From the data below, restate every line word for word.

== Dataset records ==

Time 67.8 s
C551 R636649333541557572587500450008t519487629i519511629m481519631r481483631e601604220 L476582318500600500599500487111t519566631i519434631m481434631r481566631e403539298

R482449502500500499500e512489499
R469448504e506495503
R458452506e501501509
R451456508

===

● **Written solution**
Time 67.8 s
C551 R636649333541557572587500450008t519487629i519511629m481519631r481483631e601604220 L476582318500600500599500487111t519566631i519434631m481434631r481566631e403539298

R482449502500500499500e512489499
R469448504e506495503
R458452506e501501509
R451456508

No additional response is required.